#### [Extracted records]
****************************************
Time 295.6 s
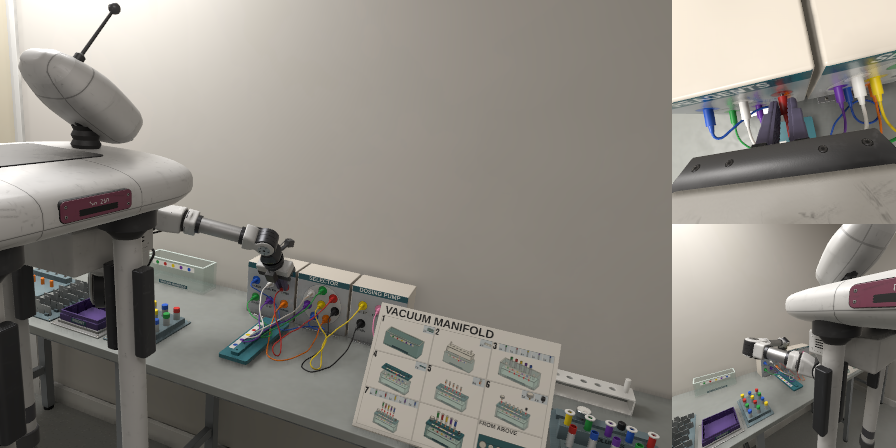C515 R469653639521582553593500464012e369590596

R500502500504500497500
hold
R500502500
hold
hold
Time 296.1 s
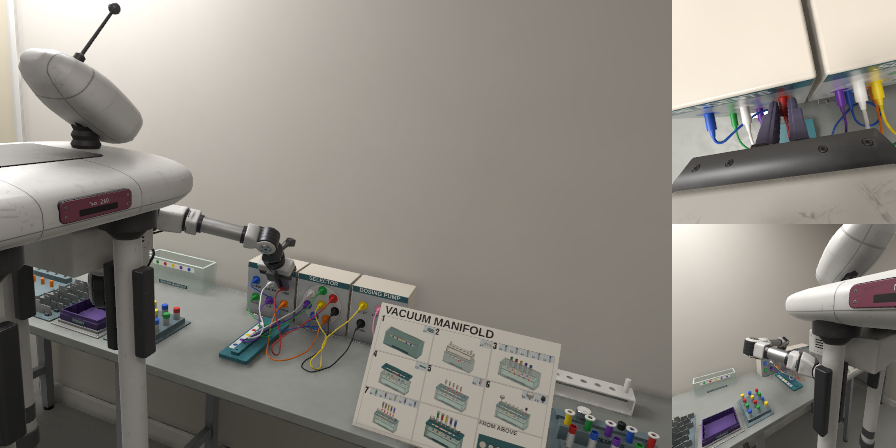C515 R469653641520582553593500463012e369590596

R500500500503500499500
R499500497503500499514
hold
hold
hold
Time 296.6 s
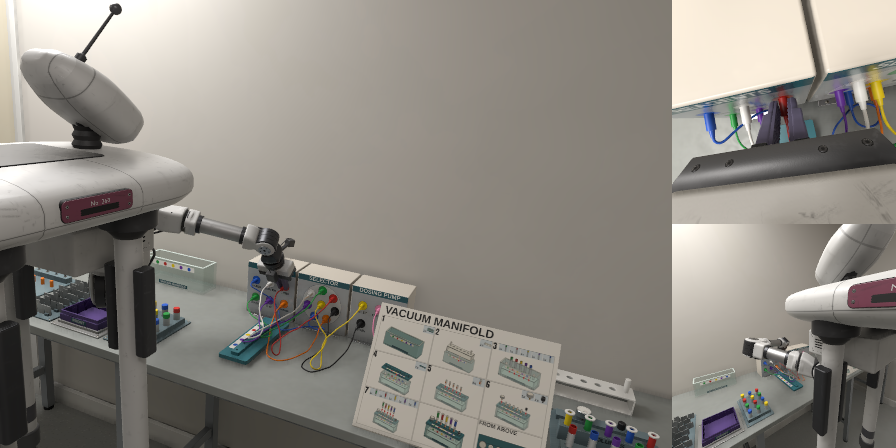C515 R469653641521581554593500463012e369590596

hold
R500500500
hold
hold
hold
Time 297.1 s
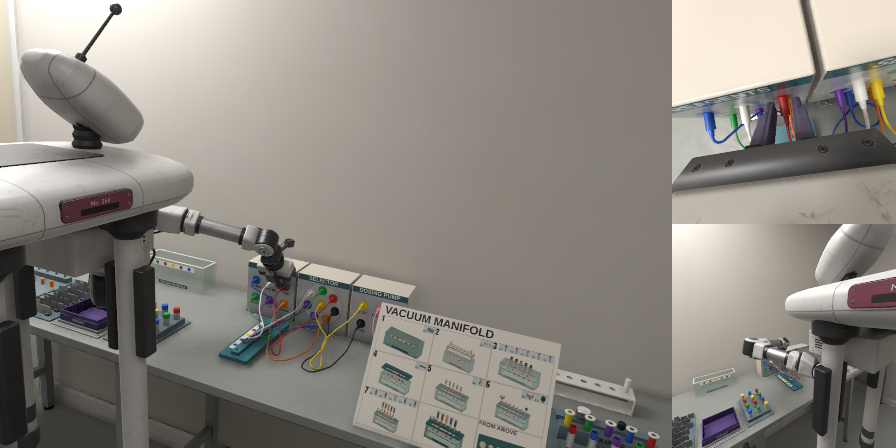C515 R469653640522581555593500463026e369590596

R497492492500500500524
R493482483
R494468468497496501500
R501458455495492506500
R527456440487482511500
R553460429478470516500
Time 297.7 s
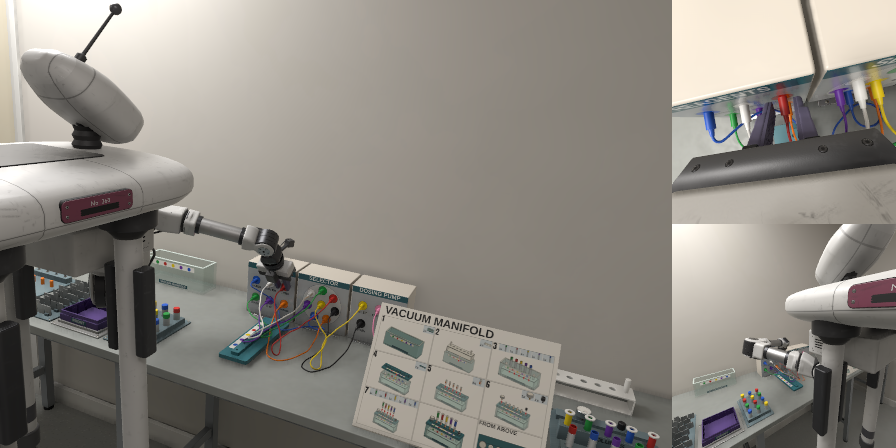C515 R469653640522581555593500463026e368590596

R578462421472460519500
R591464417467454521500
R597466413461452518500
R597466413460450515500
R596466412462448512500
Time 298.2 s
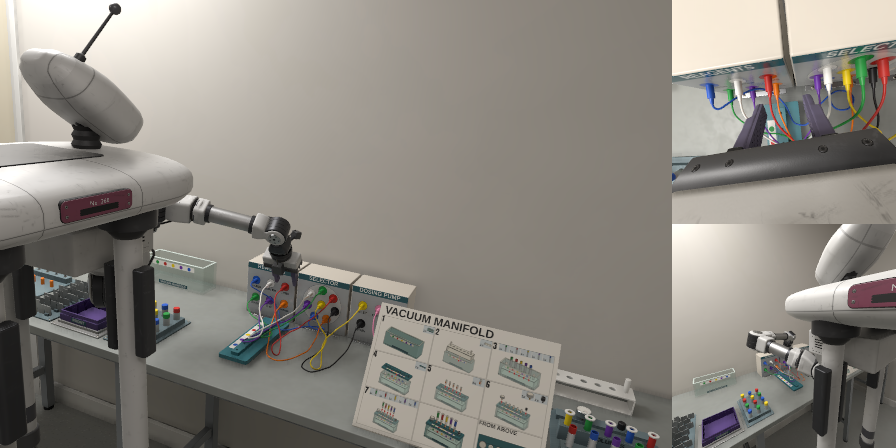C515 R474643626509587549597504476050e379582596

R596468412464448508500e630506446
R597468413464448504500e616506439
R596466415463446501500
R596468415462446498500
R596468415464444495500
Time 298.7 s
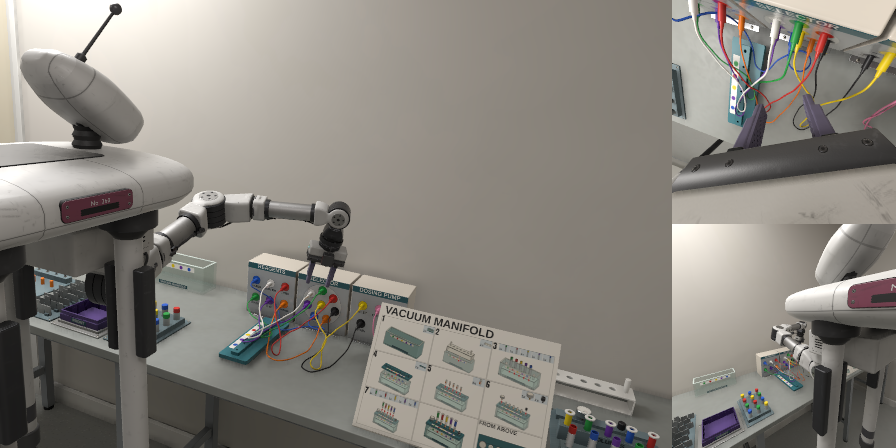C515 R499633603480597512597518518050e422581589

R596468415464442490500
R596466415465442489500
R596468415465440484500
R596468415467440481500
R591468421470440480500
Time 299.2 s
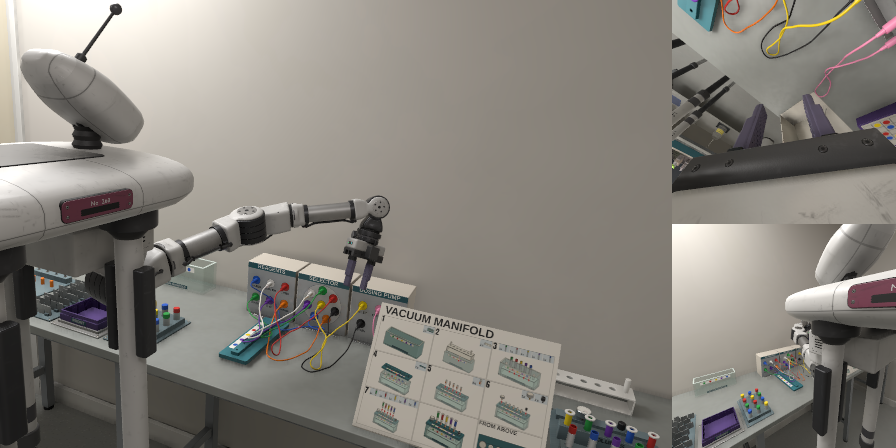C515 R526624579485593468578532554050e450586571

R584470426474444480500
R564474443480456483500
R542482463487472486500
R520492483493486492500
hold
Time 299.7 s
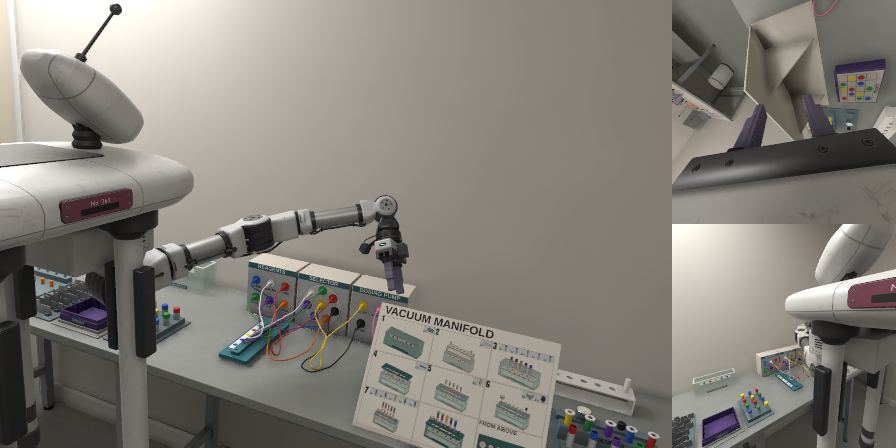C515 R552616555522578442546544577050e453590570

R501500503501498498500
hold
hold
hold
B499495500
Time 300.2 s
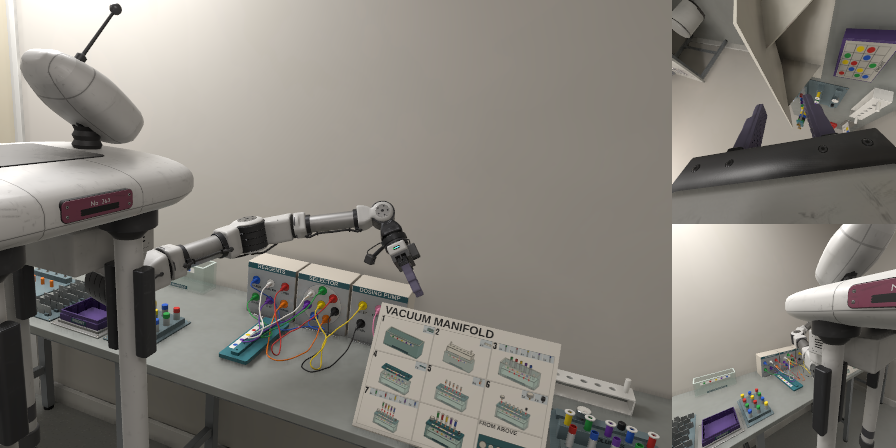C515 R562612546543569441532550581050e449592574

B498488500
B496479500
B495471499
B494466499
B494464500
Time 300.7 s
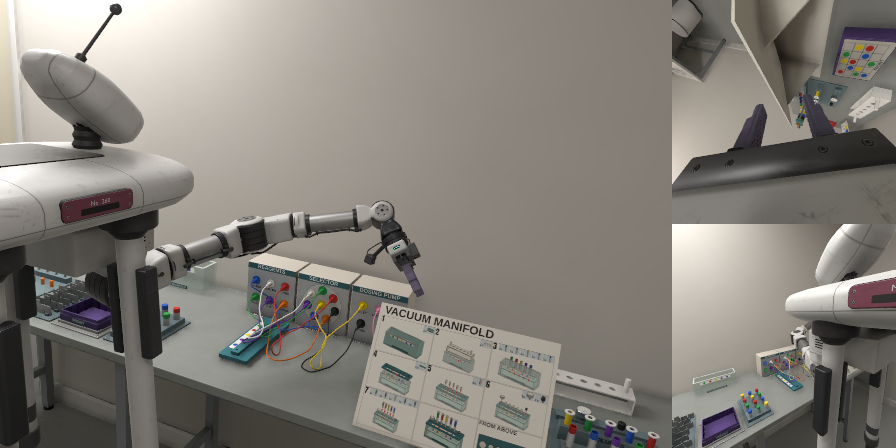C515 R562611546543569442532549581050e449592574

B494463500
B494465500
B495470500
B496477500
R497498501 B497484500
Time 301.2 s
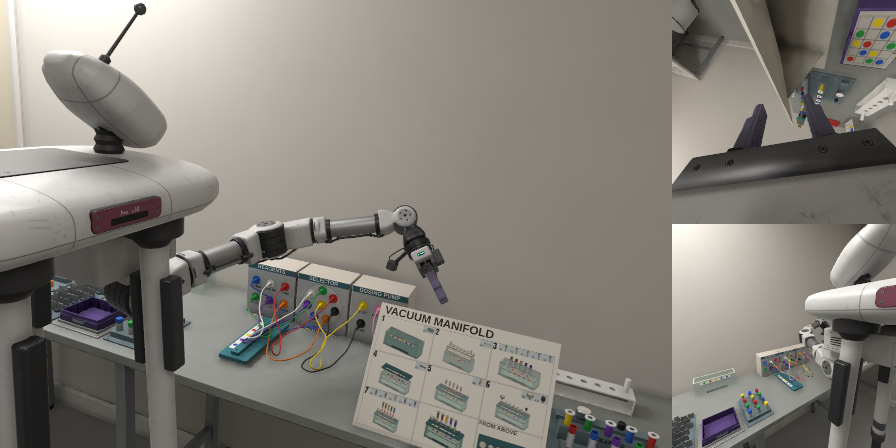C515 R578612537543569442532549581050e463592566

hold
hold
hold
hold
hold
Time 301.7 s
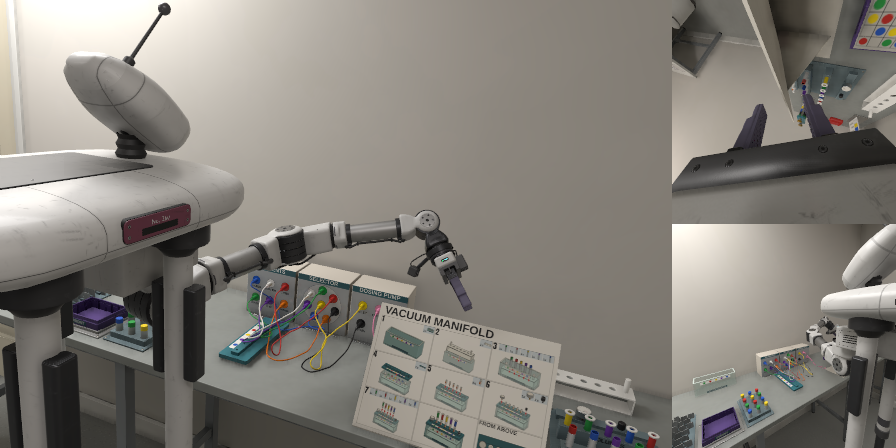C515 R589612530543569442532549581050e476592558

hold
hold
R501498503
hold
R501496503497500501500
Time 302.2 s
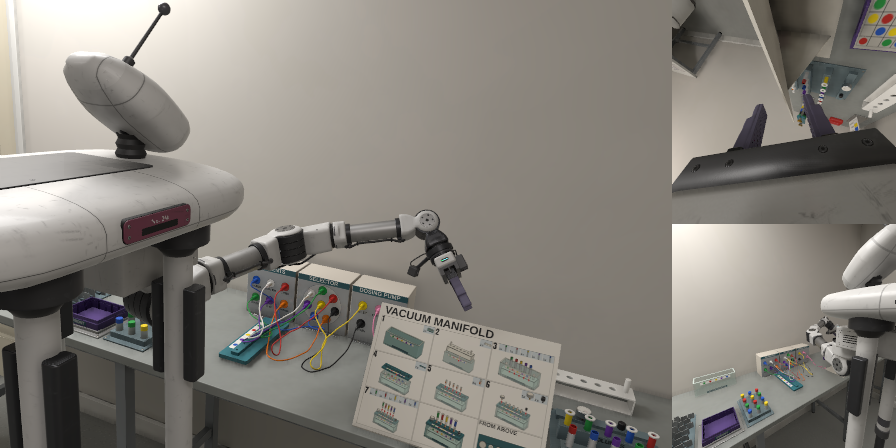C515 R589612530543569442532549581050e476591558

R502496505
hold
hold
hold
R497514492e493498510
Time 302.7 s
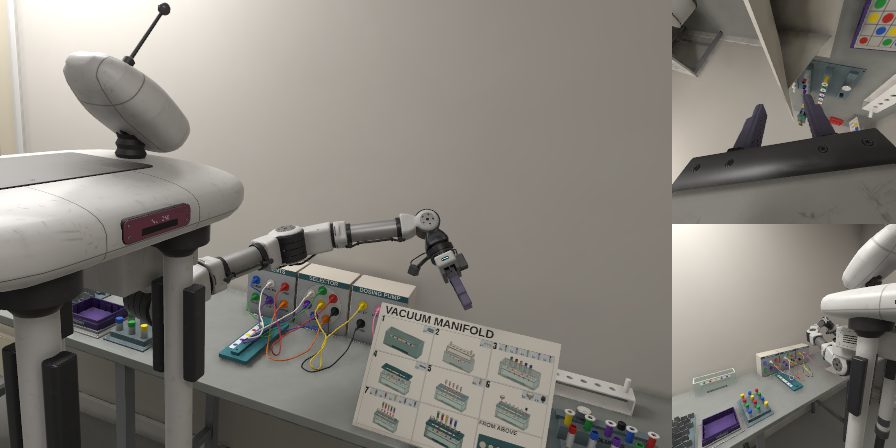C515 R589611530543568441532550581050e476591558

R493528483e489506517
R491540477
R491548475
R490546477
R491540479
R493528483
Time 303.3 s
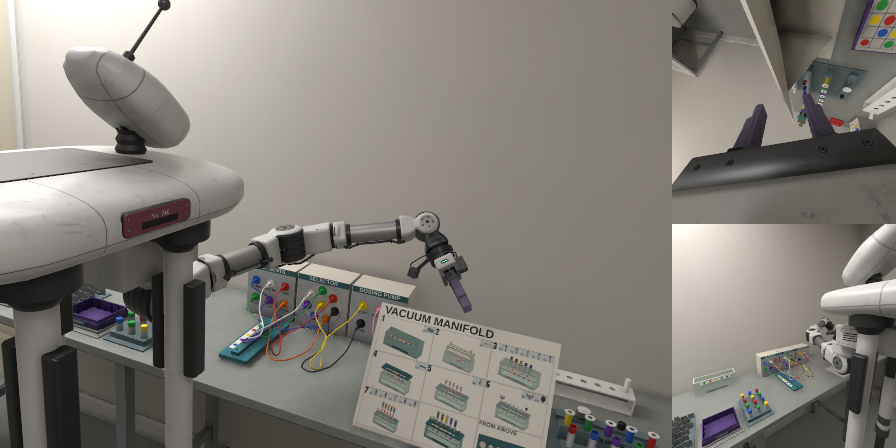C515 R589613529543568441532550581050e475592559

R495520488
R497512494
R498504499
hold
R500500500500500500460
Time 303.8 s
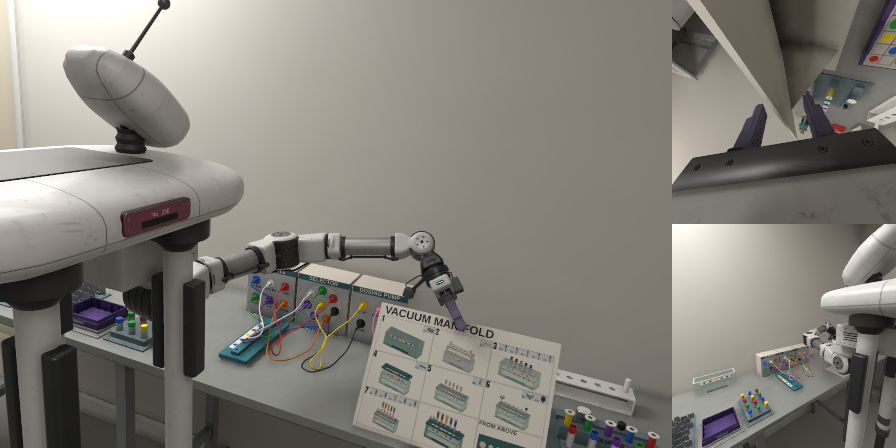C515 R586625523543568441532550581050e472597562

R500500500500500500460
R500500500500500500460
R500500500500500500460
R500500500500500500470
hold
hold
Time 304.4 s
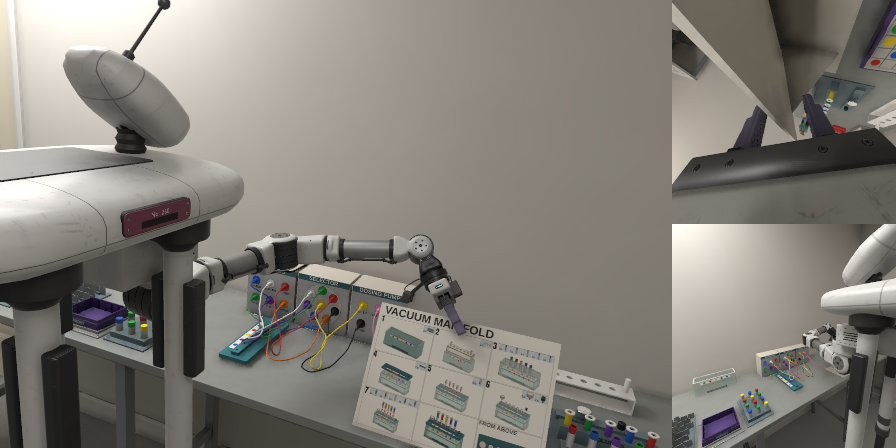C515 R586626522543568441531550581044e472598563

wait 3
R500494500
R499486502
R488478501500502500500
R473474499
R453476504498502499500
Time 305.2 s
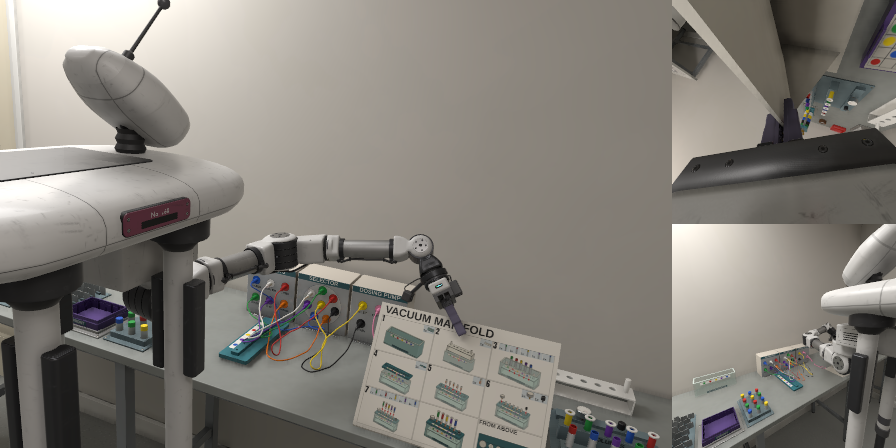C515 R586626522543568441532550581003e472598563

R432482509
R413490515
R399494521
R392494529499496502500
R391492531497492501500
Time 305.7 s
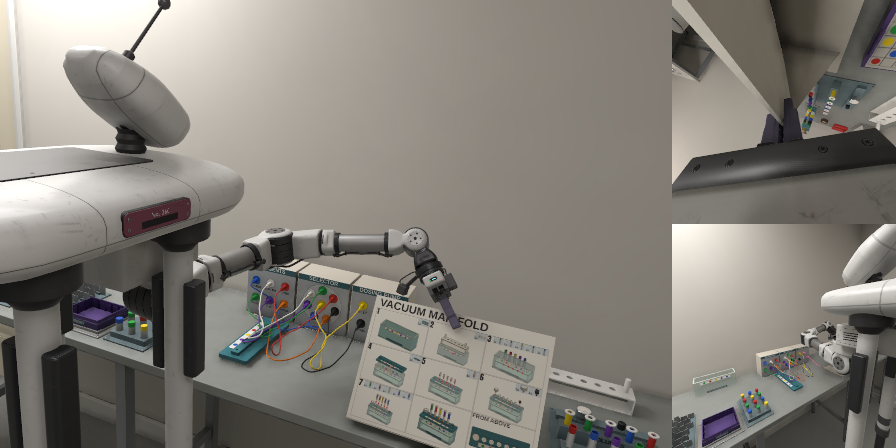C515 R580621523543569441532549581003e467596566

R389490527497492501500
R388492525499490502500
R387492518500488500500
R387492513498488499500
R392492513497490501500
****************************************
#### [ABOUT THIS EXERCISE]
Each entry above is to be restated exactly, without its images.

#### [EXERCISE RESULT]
Time 295.6 s
C515 R469653639521582553593500464012e369590596

R500502500504500497500
hold
R500502500
hold
hold
Time 296.1 s
C515 R469653641520582553593500463012e369590596

R500500500503500499500
R499500497503500499514
hold
hold
hold
Time 296.6 s
C515 R469653641521581554593500463012e369590596

hold
R500500500
hold
hold
hold
Time 297.1 s
C515 R469653640522581555593500463026e369590596

R497492492500500500524
R493482483
R494468468497496501500
R501458455495492506500
R527456440487482511500
R553460429478470516500
Time 297.7 s
C515 R469653640522581555593500463026e368590596

R578462421472460519500
R591464417467454521500
R597466413461452518500
R597466413460450515500
R596466412462448512500
Time 298.2 s
C515 R474643626509587549597504476050e379582596

R596468412464448508500e630506446
R597468413464448504500e616506439
R596466415463446501500
R596468415462446498500
R596468415464444495500
Time 298.7 s
C515 R499633603480597512597518518050e422581589

R596468415464442490500
R596466415465442489500
R596468415465440484500
R596468415467440481500
R591468421470440480500
Time 299.2 s
C515 R526624579485593468578532554050e450586571

R584470426474444480500
R564474443480456483500
R542482463487472486500
R520492483493486492500
hold
Time 299.7 s
C515 R552616555522578442546544577050e453590570

R501500503501498498500
hold
hold
hold
B499495500
Time 300.2 s
C515 R562612546543569441532550581050e449592574

B498488500
B496479500
B495471499
B494466499
B494464500
Time 300.7 s
C515 R562611546543569442532549581050e449592574

B494463500
B494465500
B495470500
B496477500
R497498501 B497484500
Time 301.2 s
C515 R578612537543569442532549581050e463592566

hold
hold
hold
hold
hold
Time 301.7 s
C515 R589612530543569442532549581050e476592558

hold
hold
R501498503
hold
R501496503497500501500
Time 302.2 s
C515 R589612530543569442532549581050e476591558

R502496505
hold
hold
hold
R497514492e493498510
Time 302.7 s
C515 R589611530543568441532550581050e476591558

R493528483e489506517
R491540477
R491548475
R490546477
R491540479
R493528483
Time 303.3 s
C515 R589613529543568441532550581050e475592559

R495520488
R497512494
R498504499
hold
R500500500500500500460
Time 303.8 s
C515 R586625523543568441532550581050e472597562

R500500500500500500460
R500500500500500500460
R500500500500500500460
R500500500500500500470
hold
hold
Time 304.4 s
C515 R586626522543568441531550581044e472598563

wait 3
R500494500
R499486502
R488478501500502500500
R473474499
R453476504498502499500
Time 305.2 s
C515 R586626522543568441532550581003e472598563

R432482509
R413490515
R399494521
R392494529499496502500
R391492531497492501500
Time 305.7 s
C515 R580621523543569441532549581003e467596566

R389490527497492501500
R388492525499490502500
R387492518500488500500
R387492513498488499500
R392492513497490501500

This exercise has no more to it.